Ingestion¶

raggity indexes your content with rag ingest. Ingestion is incremental — hash-based, so only new or changed files are processed on subsequent runs.

Supported file types¶

Extension	Notes
`.md`	Markdown
`.txt`	Plain text
`.pdf`	Embedded text extraction via pypdf; falls back to OCR when text is absent
`.docx`	Word documents — included in base install
`.html`	HTML pages — included in base install
`.csv`	Parsed as key: value rows
`.pptx`	PowerPoint slides — included in base install
`.png`, `.jpg`, `.jpeg`, `.tiff`, `.bmp`, `.webp`	OCR via RapidOCR — requires `raggity[ocr]`

Document formats¶

.docx, .html, and .pptx are supported in the base install — no extra required.

The legacy raggity[docs] extra is a no-op alias kept for backwards compatibility.

OCR extra¶

For scanned PDFs and image files:

pip install raggity[ocr]

Adds RapidOCR + pypdfium2. raggity automatically OCRs a PDF page when embedded text is absent.

Local file ingestion¶

Configure glob patterns in raggity.toml:

[sources]
include = [
  "~/notes/**/*.md",
  "~/docs/**/*.pdf",
  "~/projects/**/*.txt",
]

Run ingestion:

rag ingest

Force a full rebuild from scratch:

rag reindex --force

Connectors¶

Web (`rag ingest-url`)¶

Requires the web extra:

pip install raggity[web]

# Fetch a single page
rag ingest-url https://docs.example.com/overview

# BFS-crawl same-domain links up to 2 hops deep
rag ingest-url https://docs.example.com --depth 2

Configure URLs for automatic ingestion on every rag ingest run:

[sources]
urls = ["https://docs.example.com/overview", "https://example.com/changelog"]

GitHub / Git repo (`rag ingest-repo`)¶

No extra install needed — uses stdlib subprocess + your local git.

# Index the default branch of a GitHub repo
rag ingest-repo https://github.com/owner/repo

# Pin to a specific branch or tag
rag ingest-repo https://github.com/owner/repo --ref main

All text files with supported extensions are read and indexed. The index path for each document is <repo_url>#<relpath> so you can trace sources back to the repository.
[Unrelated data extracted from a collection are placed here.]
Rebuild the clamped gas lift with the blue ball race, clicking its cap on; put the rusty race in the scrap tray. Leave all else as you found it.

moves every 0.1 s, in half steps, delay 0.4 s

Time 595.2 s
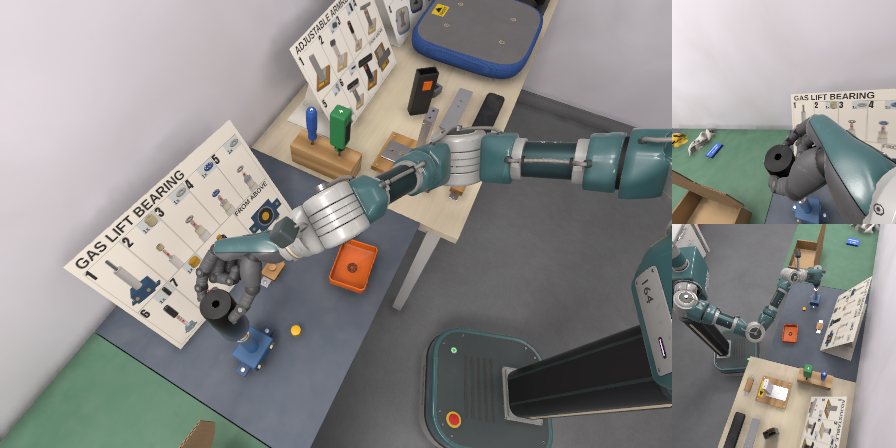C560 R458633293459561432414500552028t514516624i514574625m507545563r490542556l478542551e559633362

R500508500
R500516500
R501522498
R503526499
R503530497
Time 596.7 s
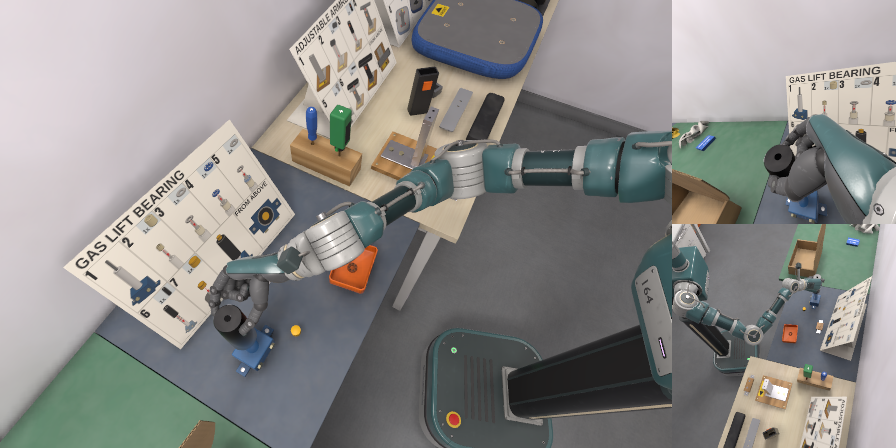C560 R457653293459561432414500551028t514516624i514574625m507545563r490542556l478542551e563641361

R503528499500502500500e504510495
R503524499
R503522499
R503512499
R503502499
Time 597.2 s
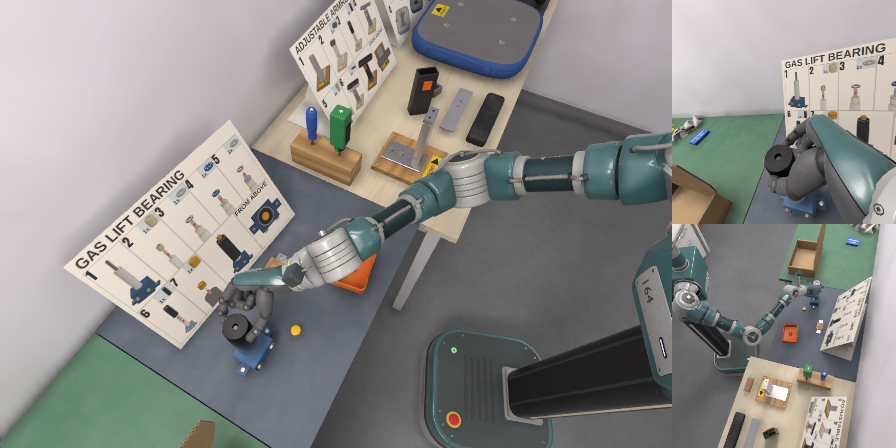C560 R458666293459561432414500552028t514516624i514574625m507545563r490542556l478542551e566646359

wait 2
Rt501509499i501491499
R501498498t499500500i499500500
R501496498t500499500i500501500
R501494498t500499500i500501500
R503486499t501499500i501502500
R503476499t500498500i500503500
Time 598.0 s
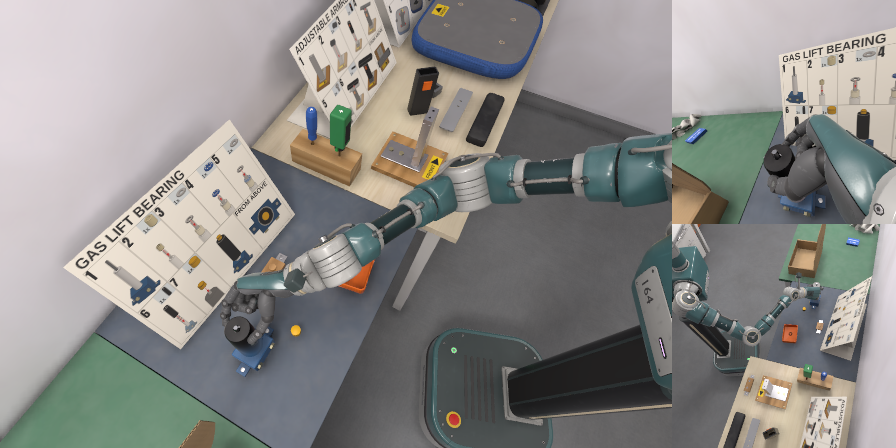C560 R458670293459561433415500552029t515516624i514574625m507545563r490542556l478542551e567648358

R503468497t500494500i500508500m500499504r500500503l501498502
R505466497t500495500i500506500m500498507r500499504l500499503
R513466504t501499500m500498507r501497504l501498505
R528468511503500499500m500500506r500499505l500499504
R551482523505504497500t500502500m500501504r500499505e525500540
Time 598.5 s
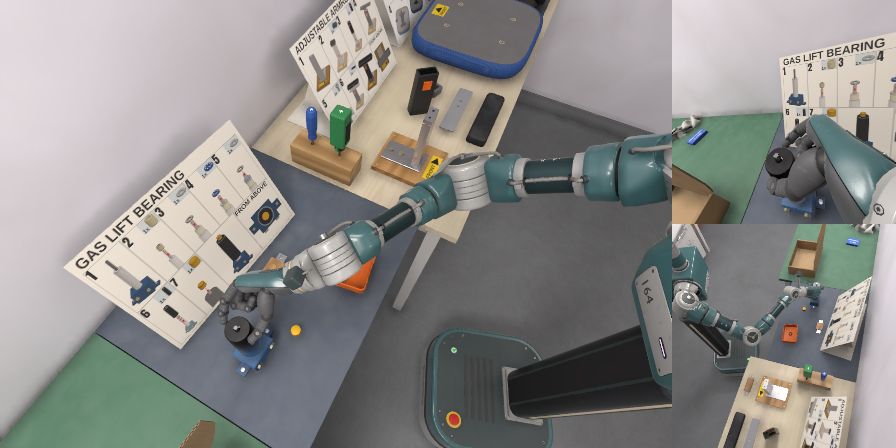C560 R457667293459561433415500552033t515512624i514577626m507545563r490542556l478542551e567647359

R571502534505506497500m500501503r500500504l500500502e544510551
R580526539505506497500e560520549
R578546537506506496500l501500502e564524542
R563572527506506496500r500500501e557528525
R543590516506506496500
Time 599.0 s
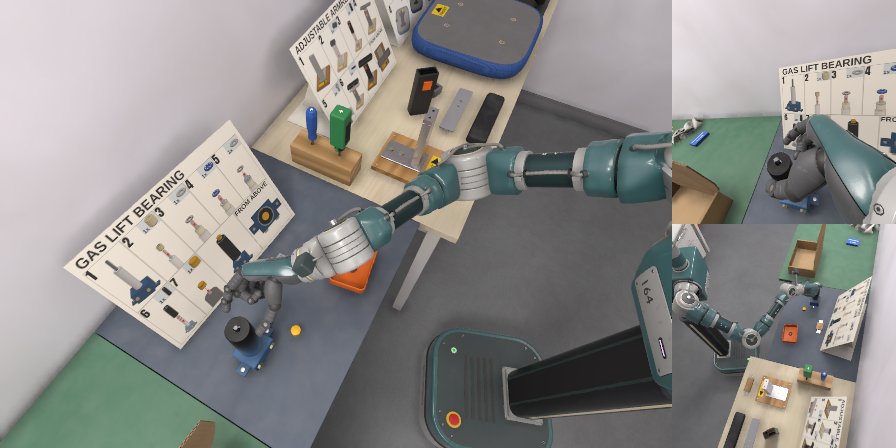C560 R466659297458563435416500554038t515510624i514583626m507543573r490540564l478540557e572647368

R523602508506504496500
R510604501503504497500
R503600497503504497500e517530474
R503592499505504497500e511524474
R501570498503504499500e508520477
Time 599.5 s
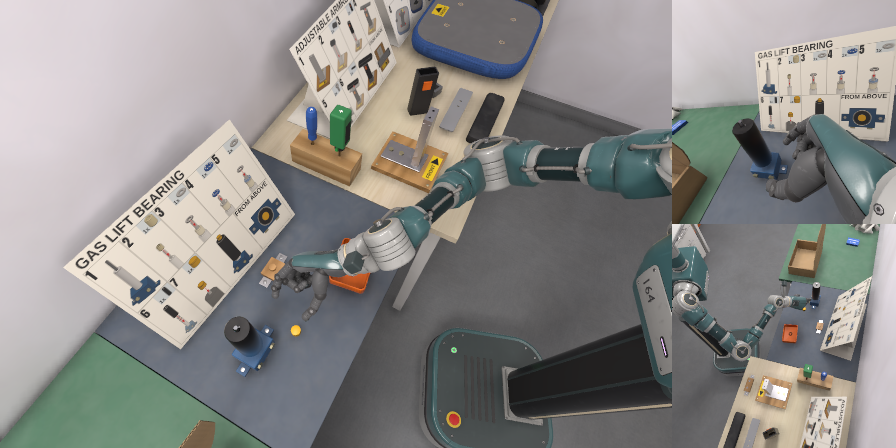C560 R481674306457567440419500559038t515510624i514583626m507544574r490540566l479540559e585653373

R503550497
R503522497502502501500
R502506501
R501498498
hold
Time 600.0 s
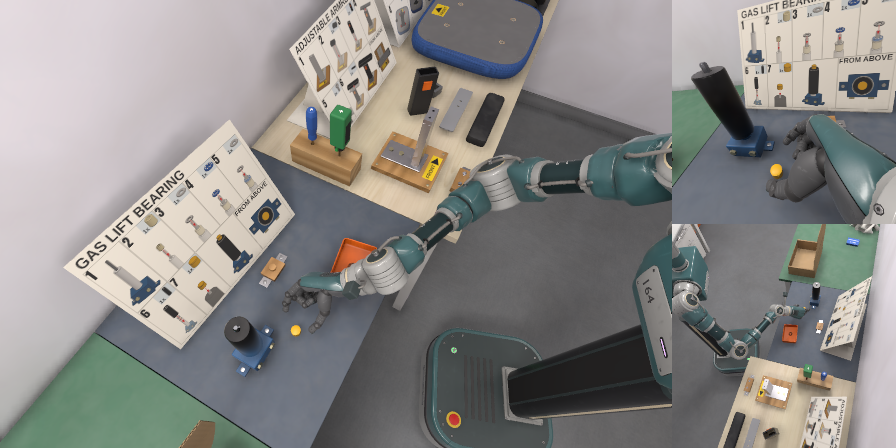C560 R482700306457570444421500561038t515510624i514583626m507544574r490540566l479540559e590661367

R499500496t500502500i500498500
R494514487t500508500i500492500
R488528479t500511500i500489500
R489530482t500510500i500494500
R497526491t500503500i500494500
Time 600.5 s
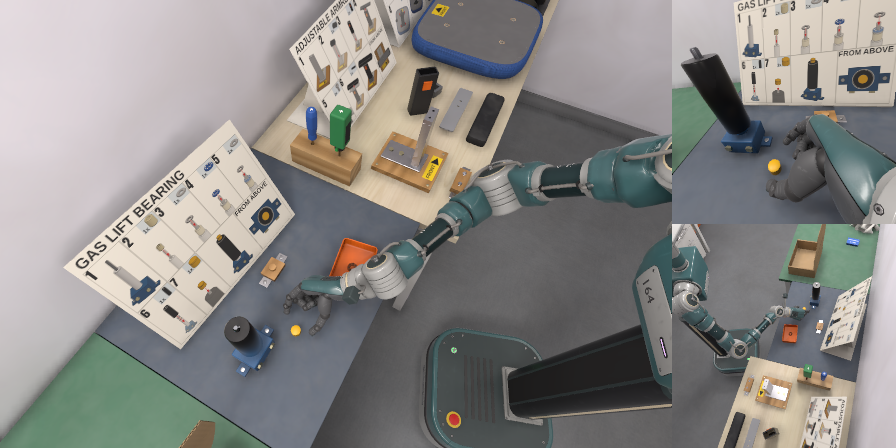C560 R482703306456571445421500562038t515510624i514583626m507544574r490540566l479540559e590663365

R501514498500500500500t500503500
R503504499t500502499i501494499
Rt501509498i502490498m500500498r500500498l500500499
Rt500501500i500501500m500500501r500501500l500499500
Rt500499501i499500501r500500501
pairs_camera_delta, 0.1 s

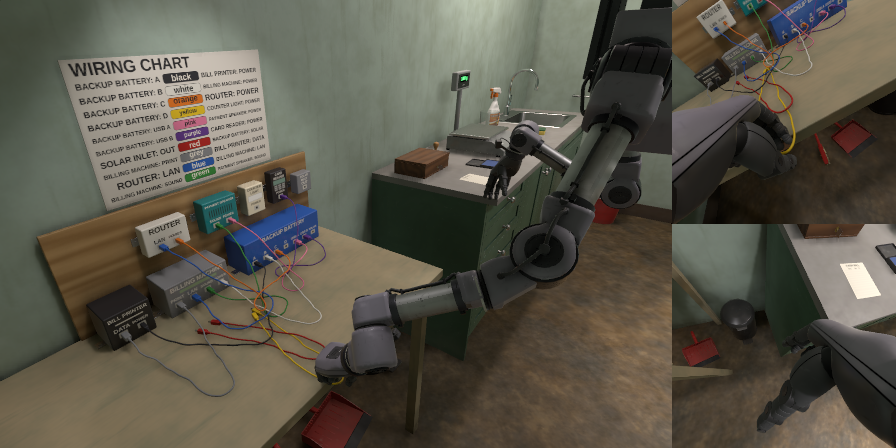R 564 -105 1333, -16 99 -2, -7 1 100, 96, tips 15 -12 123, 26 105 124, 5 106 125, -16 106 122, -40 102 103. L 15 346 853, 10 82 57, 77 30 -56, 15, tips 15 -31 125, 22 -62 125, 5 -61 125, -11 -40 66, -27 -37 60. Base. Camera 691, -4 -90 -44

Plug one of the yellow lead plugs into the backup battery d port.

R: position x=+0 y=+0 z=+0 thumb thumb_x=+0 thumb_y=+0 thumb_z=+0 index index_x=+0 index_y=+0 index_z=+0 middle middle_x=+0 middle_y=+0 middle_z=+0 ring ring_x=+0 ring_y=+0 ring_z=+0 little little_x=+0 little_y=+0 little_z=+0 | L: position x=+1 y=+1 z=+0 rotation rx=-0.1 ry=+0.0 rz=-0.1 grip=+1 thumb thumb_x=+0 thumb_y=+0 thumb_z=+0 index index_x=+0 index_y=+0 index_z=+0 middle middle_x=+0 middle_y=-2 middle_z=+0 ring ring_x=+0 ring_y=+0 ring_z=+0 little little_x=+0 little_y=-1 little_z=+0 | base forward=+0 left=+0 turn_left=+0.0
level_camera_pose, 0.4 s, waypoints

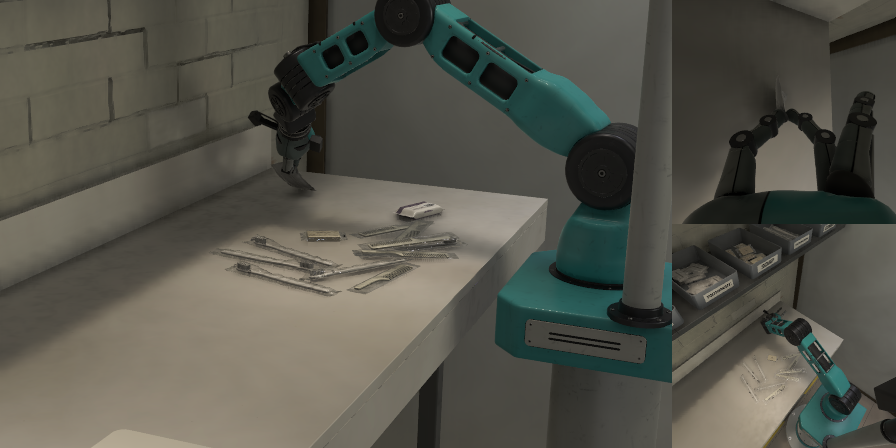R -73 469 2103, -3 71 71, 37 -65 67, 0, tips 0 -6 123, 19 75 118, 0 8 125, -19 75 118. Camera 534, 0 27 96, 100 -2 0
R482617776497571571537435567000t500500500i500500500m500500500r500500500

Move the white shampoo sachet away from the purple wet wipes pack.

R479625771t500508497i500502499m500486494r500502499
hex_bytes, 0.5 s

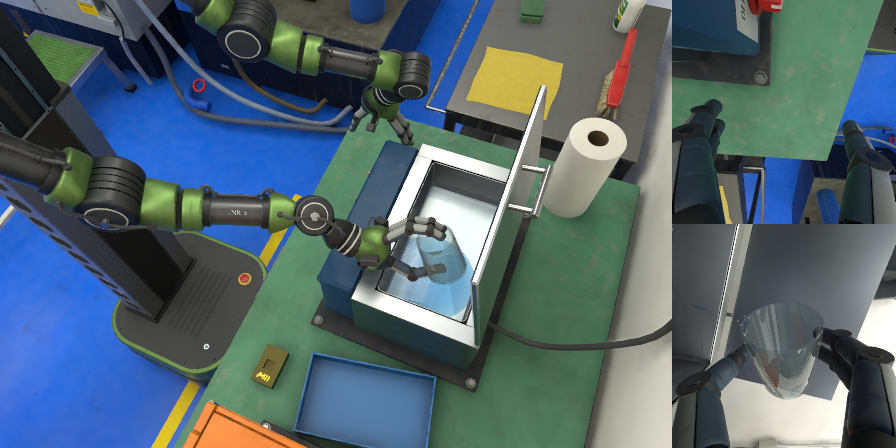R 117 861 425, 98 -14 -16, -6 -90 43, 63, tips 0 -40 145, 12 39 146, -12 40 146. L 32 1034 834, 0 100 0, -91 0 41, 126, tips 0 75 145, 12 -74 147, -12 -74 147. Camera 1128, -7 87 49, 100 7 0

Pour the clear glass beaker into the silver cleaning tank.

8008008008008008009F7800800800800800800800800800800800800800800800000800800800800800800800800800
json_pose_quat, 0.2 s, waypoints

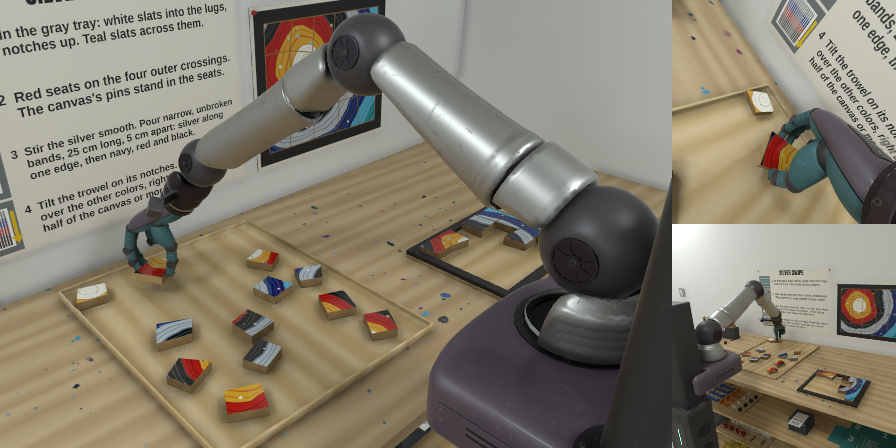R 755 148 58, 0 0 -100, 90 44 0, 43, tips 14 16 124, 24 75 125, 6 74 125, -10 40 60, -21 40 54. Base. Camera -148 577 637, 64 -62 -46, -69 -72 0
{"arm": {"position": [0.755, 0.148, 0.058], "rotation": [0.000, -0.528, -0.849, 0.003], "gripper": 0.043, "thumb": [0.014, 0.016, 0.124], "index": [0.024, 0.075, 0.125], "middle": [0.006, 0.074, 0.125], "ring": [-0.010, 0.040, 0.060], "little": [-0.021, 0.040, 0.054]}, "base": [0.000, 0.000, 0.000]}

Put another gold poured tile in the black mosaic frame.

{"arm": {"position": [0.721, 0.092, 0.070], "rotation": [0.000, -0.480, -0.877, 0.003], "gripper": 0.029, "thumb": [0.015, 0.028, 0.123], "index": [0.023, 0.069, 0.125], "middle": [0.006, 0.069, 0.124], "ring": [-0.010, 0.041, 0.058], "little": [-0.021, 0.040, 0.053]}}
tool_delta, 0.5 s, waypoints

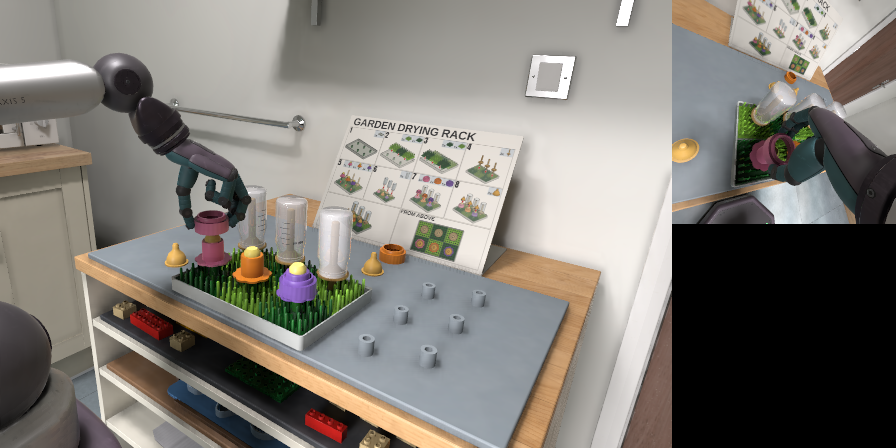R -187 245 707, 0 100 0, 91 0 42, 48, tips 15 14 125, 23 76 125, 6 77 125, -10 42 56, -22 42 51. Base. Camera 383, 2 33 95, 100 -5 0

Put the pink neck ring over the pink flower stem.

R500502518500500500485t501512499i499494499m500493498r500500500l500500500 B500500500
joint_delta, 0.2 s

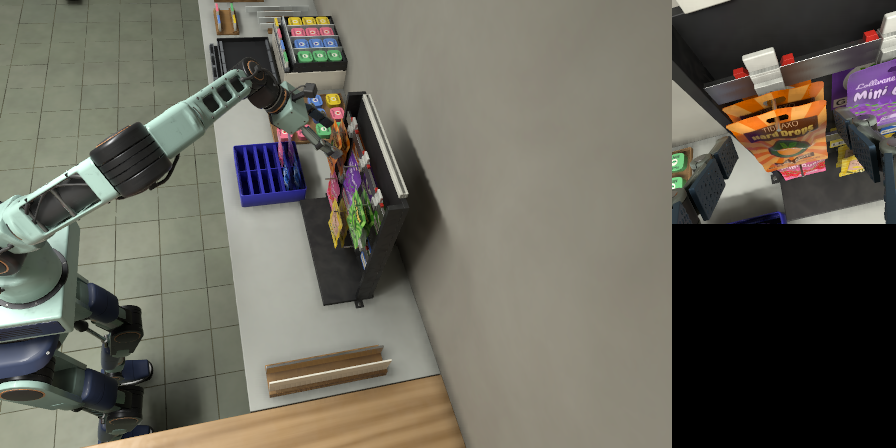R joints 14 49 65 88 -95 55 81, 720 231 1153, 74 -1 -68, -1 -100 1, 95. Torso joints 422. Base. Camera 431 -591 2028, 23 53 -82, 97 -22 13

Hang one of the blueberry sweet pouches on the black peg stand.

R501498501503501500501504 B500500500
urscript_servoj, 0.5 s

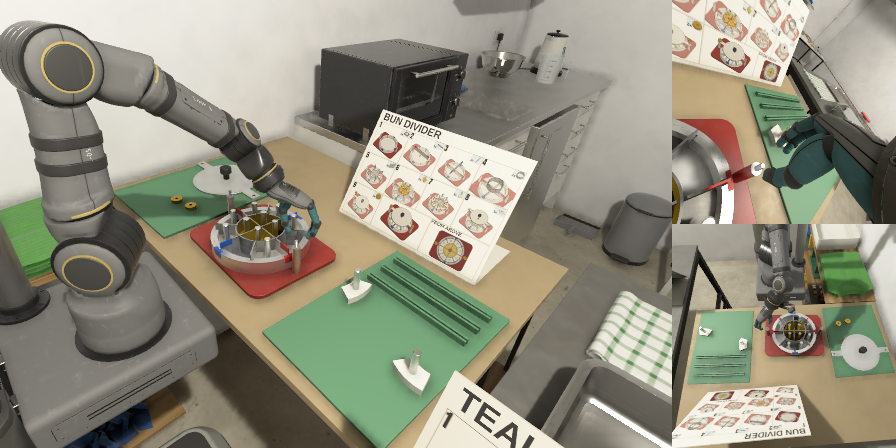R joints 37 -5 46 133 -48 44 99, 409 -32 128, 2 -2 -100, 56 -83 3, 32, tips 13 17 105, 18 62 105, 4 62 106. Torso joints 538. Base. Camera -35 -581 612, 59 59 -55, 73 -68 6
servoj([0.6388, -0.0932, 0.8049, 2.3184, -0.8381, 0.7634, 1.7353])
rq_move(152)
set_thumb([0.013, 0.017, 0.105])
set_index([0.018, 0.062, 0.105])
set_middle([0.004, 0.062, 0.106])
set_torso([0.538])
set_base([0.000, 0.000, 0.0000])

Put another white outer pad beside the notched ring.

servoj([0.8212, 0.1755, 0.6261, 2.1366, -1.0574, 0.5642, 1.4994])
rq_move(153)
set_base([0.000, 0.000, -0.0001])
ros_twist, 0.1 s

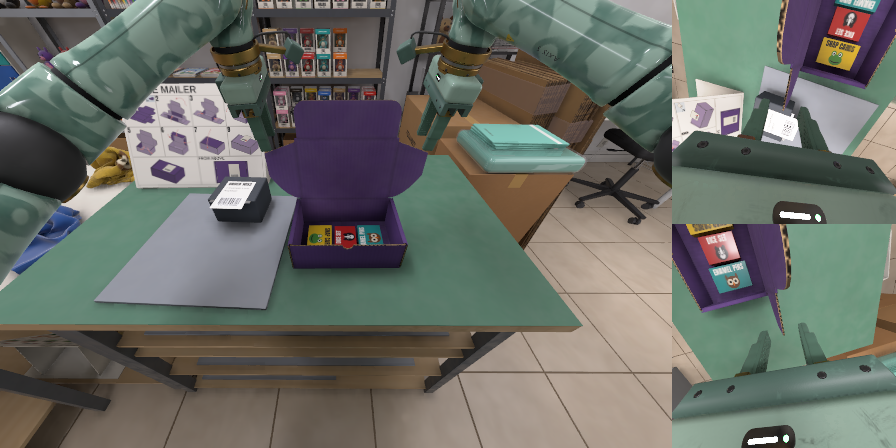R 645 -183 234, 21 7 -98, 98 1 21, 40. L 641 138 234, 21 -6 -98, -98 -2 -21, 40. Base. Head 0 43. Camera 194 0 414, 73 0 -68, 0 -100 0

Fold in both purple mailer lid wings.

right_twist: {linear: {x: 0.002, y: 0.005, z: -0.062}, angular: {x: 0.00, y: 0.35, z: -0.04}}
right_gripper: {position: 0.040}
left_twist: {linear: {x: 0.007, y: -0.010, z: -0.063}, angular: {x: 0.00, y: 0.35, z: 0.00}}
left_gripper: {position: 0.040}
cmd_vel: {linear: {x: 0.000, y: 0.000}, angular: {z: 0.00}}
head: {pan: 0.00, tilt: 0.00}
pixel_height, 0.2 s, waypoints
Obsidian vault (`rag ingest-obsidian`)¶

No extra install needed.

rag ingest-obsidian ~/Documents/MyVault

raggity walks all .md files in the vault recursively and normalises [[wikilink]] / [[link|alias]] syntax to plain text before indexing, so bracket noise does not pollute your chunks.

Watch daemon¶

Auto-reindex on file changes. Install the extra:

pip install raggity[watch]

Start the daemon:

rag watch

# Customise debounce delay (default 2 s)
rag watch --debounce 5.0

raggity monitors all paths in sources.include recursively. When files change, it triggers a debounced re-index — rapid filesystem events are coalesced into a single call. The daemon runs until you press Ctrl-C.

Chunking¶

raggity chunks documents into fixed-size pieces (default 256 tokens) for indexing. When retrieval.parent_document = true, each chunk retains a reference to its parent document (up to 1024 tokens), which is used during retrieval to pass broader context to the LLM.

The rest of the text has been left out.